One adult and four children had died. Pregnant women were suffering miscarriages. Supplies were running out. “We need peace. We need help,” she beseeched.
We also found the new makeshift premises — a few corrugated iron shacks — of the Hayat hospital and nursing school which we had visited in Mogadishu last December. Abdirahman Figi, the hospital chief, said the Ethiopians had shelled it, stolen its money and medicines, then commandeered it for barracks. He said thousands of refugees were at risk from the onset of the rainy season and then winter. “The Islamic Courts brought peace and we were happy,” he said. The new Government was “worse than the warlords”.
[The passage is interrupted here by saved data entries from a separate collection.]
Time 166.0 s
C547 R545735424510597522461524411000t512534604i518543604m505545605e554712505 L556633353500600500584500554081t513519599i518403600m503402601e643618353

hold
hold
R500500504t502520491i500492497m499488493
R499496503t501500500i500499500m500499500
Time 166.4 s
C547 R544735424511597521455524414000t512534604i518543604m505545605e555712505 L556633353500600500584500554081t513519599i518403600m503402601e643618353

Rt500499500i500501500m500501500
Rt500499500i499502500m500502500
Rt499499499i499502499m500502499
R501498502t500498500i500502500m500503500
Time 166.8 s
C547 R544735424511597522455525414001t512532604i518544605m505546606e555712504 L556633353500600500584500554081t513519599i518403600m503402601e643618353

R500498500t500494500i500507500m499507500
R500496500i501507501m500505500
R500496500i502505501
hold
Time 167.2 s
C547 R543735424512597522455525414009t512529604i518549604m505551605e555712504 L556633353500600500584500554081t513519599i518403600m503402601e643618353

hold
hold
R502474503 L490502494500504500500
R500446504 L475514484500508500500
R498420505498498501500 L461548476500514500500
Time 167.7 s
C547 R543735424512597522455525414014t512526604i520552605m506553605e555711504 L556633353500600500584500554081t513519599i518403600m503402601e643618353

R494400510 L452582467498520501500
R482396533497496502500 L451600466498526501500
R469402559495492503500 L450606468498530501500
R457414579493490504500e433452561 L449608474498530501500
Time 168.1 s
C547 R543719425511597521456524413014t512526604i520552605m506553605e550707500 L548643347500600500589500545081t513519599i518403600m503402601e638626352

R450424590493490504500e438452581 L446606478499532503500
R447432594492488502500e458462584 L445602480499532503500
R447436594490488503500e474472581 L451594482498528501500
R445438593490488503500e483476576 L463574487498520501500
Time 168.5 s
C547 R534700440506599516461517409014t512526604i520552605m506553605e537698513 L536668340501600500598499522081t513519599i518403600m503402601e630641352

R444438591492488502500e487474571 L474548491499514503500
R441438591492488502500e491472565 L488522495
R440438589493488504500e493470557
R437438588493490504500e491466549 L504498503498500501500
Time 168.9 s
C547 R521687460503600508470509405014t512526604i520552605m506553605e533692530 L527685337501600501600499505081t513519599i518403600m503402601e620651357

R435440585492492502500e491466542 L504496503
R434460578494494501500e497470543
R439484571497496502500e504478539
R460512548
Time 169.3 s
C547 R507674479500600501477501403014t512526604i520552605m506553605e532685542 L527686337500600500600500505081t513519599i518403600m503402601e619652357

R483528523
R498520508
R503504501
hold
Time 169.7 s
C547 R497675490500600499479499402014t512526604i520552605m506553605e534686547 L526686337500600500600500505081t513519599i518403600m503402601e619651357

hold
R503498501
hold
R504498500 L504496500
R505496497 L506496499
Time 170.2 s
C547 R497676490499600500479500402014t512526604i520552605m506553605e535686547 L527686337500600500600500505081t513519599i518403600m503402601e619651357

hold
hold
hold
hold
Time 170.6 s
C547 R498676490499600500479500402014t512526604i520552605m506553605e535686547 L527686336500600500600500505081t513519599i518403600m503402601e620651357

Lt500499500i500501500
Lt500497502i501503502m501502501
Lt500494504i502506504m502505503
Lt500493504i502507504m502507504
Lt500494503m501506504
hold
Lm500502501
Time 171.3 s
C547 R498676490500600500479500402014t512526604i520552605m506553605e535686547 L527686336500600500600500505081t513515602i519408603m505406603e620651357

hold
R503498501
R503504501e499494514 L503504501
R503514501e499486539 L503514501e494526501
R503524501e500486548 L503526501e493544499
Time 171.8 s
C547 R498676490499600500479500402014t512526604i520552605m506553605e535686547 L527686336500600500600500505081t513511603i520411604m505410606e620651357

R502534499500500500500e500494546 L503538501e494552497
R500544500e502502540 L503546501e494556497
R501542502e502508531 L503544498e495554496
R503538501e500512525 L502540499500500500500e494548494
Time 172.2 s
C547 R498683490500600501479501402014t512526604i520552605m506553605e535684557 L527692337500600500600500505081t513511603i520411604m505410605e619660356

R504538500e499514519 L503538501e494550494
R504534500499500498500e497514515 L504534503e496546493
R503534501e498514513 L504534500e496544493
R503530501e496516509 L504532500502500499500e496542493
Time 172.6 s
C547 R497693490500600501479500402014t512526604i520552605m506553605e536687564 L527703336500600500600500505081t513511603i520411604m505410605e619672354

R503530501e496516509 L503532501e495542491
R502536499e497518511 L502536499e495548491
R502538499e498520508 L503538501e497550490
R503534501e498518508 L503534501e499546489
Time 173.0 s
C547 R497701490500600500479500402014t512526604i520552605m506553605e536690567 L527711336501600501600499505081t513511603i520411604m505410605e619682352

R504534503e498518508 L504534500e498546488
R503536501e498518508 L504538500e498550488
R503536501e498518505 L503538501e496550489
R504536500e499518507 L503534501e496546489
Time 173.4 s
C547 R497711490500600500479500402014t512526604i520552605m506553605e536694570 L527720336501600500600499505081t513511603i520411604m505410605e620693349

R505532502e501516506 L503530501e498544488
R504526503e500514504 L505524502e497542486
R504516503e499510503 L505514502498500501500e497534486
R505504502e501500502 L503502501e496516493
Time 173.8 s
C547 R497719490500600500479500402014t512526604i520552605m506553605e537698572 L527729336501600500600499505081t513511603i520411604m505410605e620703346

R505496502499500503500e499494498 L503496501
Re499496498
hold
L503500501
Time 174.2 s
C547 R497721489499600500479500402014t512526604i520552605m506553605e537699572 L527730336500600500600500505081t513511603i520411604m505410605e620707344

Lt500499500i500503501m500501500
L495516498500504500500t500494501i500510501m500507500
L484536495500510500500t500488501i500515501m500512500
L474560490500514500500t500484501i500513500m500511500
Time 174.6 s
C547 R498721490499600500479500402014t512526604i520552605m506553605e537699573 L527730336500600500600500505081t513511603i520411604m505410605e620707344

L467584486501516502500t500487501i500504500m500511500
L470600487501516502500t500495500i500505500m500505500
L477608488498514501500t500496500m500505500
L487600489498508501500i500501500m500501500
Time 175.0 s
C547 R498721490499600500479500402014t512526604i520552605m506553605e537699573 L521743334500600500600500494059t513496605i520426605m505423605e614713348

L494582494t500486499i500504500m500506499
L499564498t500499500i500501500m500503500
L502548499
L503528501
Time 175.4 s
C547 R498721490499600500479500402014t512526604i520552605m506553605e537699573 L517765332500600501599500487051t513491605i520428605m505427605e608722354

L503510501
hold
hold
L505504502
In five days we spoke to scores of ordinary Somalis. Overwhelmingly they loathed a government they consider a puppet of the hated Ethiopians [Woyannes]. “As long as the Ethiopians [Woyannes] are on Somali soil the insurgents will get support,” said Muhammad Ibrahim, a gardener now living with his wife and three children at the Lafole hospital. “In the six months the Islamic Courts were here, less than 20 people lost their lives through violence. Now that many die in ten minutes,” said Hussein Adow, a businessman waiting outside the Madina hospital.
The Ethiopians [Woyanne occupation forces] had closed the main road back to Mogadishu, so we took a deeply rutted dirt track through the bush. We saw columns of black smoke rising above the distant city, and passed countless vehicles struggling southwards with yet more refugees.
Back in the capital we visited another hospital, the Benadir, and saw some of the most harrowing scenes of all. There were no beds. In one bare room after another the concrete floors were covered with emaciated children lying on filthy rugs, tended by desperate mothers. There were 700 of them, most under 5, all suffering from dysentery and cholera contracted in the refugee camps. Nowhere in Somalia is safe any more.